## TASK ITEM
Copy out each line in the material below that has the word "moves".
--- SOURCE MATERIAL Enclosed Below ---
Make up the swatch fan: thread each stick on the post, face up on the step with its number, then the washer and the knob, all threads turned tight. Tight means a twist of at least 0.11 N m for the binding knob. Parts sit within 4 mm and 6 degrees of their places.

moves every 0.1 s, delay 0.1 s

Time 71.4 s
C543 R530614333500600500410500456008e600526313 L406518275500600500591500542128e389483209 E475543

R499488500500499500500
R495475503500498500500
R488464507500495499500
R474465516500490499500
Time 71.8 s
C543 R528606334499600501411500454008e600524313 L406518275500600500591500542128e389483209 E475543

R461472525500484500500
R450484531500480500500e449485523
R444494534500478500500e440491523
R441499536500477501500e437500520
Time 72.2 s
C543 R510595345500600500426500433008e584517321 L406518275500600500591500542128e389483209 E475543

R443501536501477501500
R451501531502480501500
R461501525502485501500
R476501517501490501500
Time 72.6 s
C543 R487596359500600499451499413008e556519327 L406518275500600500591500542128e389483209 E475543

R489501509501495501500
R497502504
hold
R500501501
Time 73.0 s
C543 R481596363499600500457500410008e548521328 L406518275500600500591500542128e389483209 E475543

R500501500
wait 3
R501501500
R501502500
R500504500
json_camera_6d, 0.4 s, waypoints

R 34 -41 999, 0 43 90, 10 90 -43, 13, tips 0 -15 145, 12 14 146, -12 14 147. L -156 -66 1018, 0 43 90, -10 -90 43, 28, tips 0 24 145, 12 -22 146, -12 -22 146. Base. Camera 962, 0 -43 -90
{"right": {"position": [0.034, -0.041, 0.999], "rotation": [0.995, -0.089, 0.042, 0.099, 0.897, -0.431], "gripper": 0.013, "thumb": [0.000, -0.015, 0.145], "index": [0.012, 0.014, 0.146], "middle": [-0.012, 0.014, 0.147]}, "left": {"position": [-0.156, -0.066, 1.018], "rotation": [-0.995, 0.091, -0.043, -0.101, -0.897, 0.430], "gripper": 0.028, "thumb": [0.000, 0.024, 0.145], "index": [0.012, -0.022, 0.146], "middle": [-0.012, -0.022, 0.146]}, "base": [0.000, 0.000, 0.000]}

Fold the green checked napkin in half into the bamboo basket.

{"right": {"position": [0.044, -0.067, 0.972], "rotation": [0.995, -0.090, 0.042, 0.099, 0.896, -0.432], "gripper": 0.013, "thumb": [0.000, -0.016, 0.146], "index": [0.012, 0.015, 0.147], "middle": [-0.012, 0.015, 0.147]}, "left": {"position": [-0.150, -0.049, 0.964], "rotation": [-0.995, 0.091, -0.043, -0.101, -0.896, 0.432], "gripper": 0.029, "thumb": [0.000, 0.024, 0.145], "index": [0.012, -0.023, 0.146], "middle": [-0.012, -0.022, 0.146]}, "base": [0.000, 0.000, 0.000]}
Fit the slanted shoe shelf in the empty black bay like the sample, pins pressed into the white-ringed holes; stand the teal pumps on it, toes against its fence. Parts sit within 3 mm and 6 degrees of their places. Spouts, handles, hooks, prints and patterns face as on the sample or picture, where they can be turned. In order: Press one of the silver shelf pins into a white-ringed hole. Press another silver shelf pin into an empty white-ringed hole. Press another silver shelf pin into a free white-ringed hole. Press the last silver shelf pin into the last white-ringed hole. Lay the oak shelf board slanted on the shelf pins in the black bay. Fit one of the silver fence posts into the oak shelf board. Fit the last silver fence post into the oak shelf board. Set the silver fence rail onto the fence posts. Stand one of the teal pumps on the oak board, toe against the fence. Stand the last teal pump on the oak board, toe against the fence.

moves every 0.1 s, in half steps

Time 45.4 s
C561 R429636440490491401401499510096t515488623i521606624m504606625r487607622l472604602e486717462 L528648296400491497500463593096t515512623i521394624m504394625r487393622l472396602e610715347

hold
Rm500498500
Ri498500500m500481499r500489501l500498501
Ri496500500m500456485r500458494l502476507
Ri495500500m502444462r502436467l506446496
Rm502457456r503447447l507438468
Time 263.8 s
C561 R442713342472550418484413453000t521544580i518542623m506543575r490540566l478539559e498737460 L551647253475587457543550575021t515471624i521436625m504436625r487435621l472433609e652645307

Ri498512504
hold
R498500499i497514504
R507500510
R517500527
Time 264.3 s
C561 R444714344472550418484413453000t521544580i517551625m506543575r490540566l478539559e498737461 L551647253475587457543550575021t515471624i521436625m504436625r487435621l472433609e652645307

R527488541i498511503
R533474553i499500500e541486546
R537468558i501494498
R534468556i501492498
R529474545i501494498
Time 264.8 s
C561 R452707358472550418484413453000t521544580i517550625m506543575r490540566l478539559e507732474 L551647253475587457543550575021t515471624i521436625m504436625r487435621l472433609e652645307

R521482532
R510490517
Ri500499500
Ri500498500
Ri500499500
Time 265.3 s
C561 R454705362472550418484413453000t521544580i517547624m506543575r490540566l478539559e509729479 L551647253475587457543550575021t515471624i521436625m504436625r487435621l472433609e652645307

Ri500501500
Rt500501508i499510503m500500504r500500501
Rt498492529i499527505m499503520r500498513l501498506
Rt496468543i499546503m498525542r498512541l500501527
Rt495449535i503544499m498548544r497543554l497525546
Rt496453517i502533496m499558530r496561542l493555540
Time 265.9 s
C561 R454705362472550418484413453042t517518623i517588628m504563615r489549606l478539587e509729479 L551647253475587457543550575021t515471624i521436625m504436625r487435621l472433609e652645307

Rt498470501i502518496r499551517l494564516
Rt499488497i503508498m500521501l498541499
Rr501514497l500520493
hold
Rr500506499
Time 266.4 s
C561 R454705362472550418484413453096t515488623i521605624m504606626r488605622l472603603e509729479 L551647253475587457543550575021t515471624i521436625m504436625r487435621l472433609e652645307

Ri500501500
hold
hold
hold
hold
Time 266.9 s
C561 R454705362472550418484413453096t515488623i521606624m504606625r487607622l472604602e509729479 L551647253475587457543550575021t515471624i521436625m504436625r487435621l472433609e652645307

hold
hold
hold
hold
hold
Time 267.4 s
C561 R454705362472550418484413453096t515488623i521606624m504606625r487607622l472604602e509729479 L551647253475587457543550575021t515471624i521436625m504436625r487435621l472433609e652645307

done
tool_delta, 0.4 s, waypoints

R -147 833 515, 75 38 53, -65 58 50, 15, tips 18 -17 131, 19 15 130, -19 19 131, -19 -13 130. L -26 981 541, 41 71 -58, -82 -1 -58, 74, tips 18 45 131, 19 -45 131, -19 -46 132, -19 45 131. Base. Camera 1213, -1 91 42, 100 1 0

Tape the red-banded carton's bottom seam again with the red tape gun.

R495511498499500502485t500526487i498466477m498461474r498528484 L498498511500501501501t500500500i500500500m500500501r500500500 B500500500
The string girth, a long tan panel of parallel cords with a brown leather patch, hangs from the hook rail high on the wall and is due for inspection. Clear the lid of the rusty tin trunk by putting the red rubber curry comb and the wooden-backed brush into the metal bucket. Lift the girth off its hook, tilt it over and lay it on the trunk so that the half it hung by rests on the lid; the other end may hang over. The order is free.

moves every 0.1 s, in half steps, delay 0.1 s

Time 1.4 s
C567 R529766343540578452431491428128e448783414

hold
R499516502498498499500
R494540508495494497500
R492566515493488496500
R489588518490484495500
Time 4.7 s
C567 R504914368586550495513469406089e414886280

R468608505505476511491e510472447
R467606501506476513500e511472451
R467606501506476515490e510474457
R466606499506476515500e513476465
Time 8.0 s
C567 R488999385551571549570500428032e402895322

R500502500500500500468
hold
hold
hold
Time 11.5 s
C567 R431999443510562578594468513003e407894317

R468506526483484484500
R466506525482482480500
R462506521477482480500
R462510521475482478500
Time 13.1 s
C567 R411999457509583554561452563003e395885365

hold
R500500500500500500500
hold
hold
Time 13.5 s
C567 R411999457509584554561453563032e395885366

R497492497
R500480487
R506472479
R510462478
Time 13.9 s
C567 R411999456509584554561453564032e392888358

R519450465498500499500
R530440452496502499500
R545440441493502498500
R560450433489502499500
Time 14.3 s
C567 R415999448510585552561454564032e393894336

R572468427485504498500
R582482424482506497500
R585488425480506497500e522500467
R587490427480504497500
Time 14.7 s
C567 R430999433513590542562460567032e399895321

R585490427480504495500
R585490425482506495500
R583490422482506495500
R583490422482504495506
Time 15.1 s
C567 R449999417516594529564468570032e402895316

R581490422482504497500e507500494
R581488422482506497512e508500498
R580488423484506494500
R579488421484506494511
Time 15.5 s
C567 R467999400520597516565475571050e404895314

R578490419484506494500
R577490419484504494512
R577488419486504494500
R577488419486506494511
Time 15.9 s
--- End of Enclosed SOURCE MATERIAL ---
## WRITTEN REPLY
moves every 0.1 s, delay 0.1 s
moves every 0.1 s, in half steps
moves every 0.1 s, in half steps, delay 0.1 s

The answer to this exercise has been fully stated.